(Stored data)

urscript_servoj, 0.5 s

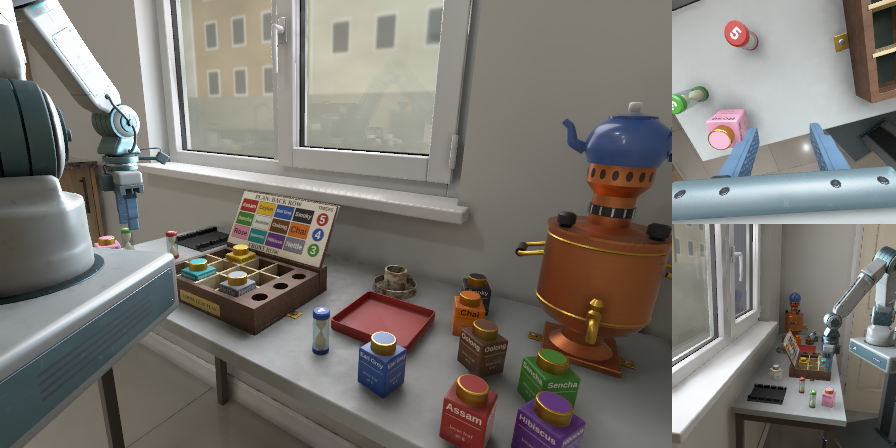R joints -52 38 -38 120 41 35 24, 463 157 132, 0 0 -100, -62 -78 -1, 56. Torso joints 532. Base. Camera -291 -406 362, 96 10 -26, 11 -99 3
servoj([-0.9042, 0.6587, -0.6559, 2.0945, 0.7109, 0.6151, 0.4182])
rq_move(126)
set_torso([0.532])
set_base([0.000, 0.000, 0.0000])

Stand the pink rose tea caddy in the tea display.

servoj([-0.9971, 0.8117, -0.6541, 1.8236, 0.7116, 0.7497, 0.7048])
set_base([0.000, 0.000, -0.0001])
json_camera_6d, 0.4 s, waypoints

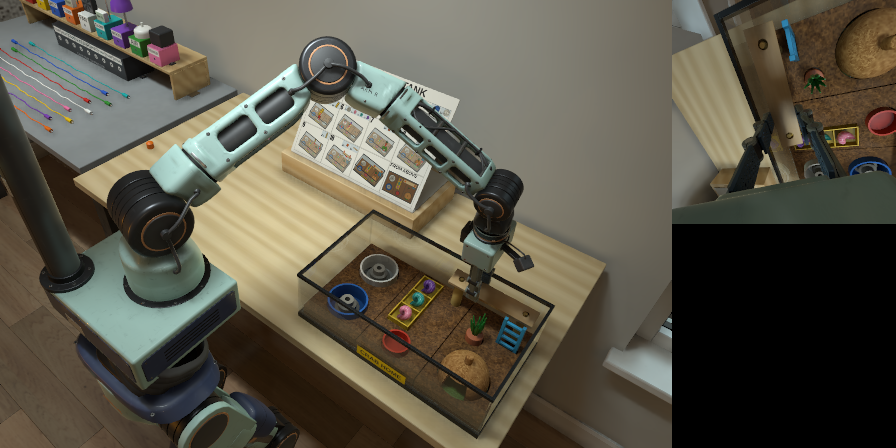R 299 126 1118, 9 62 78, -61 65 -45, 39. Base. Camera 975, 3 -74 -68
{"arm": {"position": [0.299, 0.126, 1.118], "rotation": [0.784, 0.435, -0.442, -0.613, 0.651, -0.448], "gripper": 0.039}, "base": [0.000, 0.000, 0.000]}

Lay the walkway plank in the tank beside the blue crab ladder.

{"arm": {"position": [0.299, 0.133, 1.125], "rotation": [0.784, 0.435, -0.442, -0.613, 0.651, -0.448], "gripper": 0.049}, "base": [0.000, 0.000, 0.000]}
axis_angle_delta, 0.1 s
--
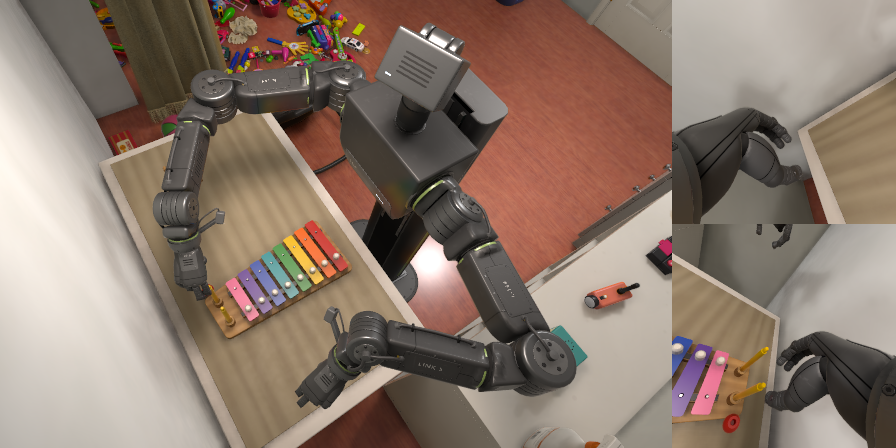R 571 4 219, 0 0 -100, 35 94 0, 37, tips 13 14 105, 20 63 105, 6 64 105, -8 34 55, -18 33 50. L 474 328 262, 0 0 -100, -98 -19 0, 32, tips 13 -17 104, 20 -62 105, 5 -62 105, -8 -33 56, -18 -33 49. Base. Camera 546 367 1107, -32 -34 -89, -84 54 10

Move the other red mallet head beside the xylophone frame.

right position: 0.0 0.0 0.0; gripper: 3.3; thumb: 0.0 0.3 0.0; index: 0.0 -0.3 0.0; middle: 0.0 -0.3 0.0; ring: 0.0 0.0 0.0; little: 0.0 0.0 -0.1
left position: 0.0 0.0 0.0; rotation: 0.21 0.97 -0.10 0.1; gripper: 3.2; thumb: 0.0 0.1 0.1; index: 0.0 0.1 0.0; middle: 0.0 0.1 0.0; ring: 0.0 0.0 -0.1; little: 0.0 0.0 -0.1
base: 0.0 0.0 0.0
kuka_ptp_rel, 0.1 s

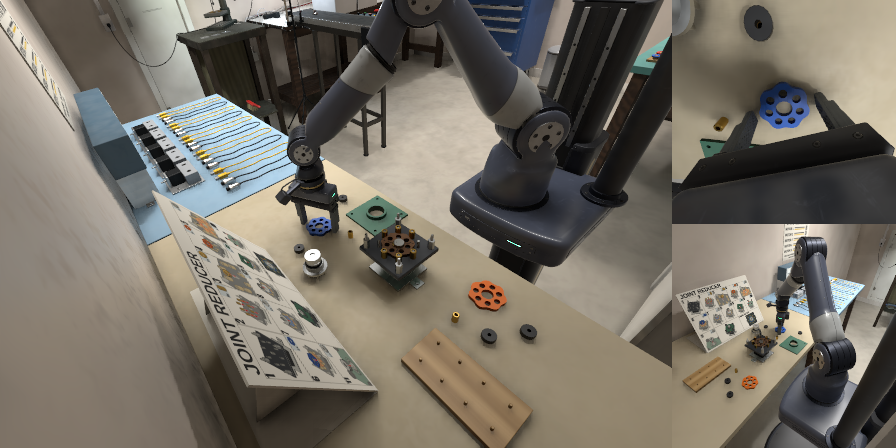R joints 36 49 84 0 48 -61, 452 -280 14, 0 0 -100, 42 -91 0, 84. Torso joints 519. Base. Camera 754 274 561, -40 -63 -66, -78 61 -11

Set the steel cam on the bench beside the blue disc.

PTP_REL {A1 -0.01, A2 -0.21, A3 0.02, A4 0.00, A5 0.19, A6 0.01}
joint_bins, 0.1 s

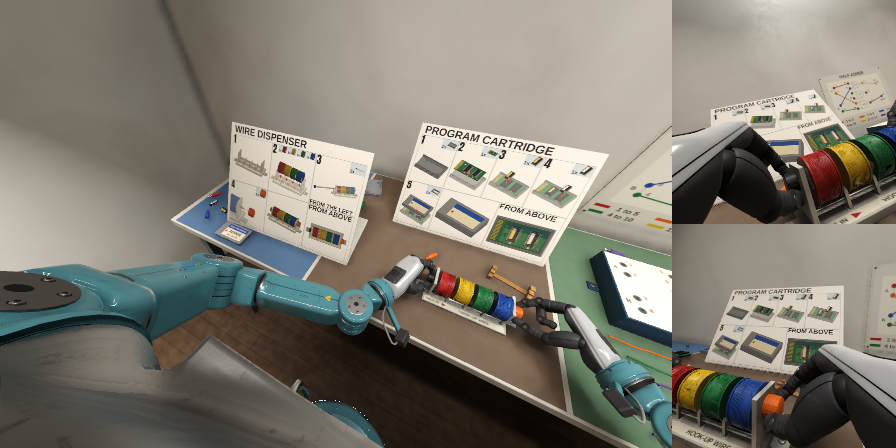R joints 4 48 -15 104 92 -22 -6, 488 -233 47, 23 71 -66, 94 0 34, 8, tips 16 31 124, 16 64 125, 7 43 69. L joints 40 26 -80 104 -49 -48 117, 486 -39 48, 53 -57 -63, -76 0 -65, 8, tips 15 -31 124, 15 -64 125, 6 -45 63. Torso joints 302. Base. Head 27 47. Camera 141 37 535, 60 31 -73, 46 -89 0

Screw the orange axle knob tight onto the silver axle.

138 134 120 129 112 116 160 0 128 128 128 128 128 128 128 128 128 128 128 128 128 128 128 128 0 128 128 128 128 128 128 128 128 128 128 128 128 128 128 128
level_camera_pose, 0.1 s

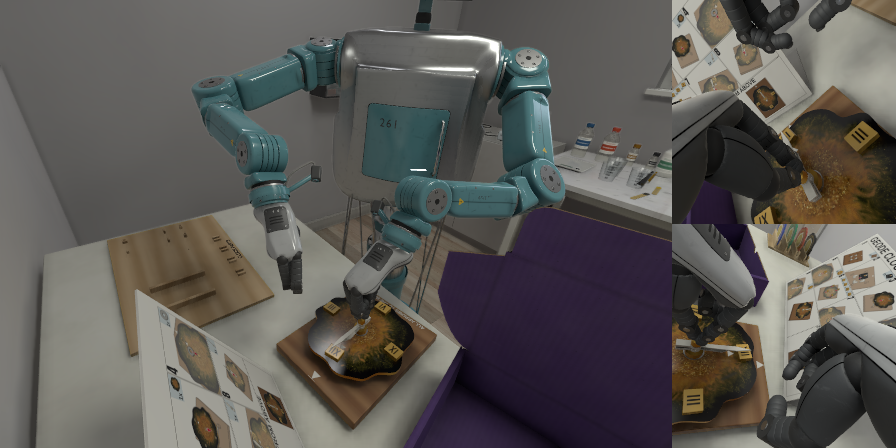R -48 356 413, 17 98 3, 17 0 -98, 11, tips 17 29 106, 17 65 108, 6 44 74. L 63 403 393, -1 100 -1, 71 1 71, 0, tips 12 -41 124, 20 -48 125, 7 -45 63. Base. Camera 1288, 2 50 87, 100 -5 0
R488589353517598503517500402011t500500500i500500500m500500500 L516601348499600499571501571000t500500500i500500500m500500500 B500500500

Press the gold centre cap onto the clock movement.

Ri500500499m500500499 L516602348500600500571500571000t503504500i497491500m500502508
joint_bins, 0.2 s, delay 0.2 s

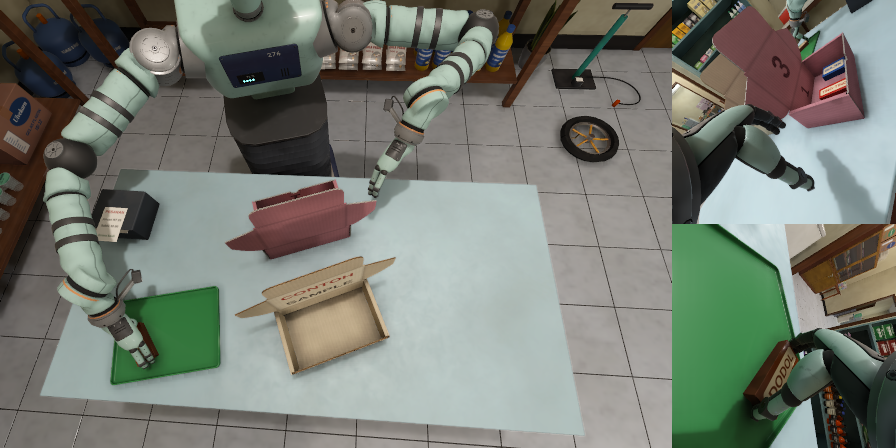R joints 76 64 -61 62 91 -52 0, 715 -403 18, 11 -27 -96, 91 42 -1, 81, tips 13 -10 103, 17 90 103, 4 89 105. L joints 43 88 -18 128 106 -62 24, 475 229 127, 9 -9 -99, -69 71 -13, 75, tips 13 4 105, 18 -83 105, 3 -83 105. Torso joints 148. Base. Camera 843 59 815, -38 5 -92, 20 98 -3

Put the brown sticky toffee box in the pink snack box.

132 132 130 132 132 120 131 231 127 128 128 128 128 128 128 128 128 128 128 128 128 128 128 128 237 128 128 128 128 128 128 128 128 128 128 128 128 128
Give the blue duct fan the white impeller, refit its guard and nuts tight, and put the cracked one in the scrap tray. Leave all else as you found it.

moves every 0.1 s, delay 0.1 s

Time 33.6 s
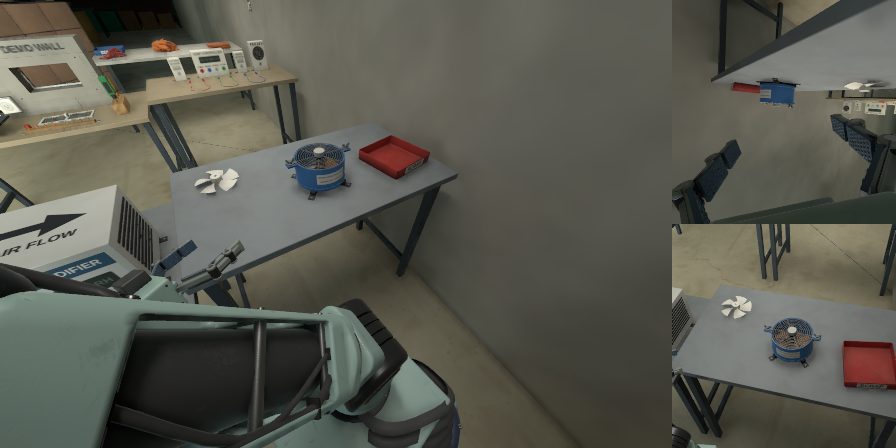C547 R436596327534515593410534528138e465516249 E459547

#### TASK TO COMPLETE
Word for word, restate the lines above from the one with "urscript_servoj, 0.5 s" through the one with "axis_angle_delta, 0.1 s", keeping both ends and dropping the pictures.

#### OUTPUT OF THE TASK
urscript_servoj, 0.5 s

R joints -52 38 -38 120 41 35 24, 463 157 132, 0 0 -100, -62 -78 -1, 56. Torso joints 532. Base. Camera -291 -406 362, 96 10 -26, 11 -99 3
servoj([-0.9042, 0.6587, -0.6559, 2.0945, 0.7109, 0.6151, 0.4182])
rq_move(126)
set_torso([0.532])
set_base([0.000, 0.000, 0.0000])

Stand the pink rose tea caddy in the tea display.

servoj([-0.9971, 0.8117, -0.6541, 1.8236, 0.7116, 0.7497, 0.7048])
set_base([0.000, 0.000, -0.0001])
json_camera_6d, 0.4 s, waypoints

R 299 126 1118, 9 62 78, -61 65 -45, 39. Base. Camera 975, 3 -74 -68
{"arm": {"position": [0.299, 0.126, 1.118], "rotation": [0.784, 0.435, -0.442, -0.613, 0.651, -0.448], "gripper": 0.039}, "base": [0.000, 0.000, 0.000]}

Lay the walkway plank in the tank beside the blue crab ladder.

{"arm": {"position": [0.299, 0.133, 1.125], "rotation": [0.784, 0.435, -0.442, -0.613, 0.651, -0.448], "gripper": 0.049}, "base": [0.000, 0.000, 0.000]}
axis_angle_delta, 0.1 s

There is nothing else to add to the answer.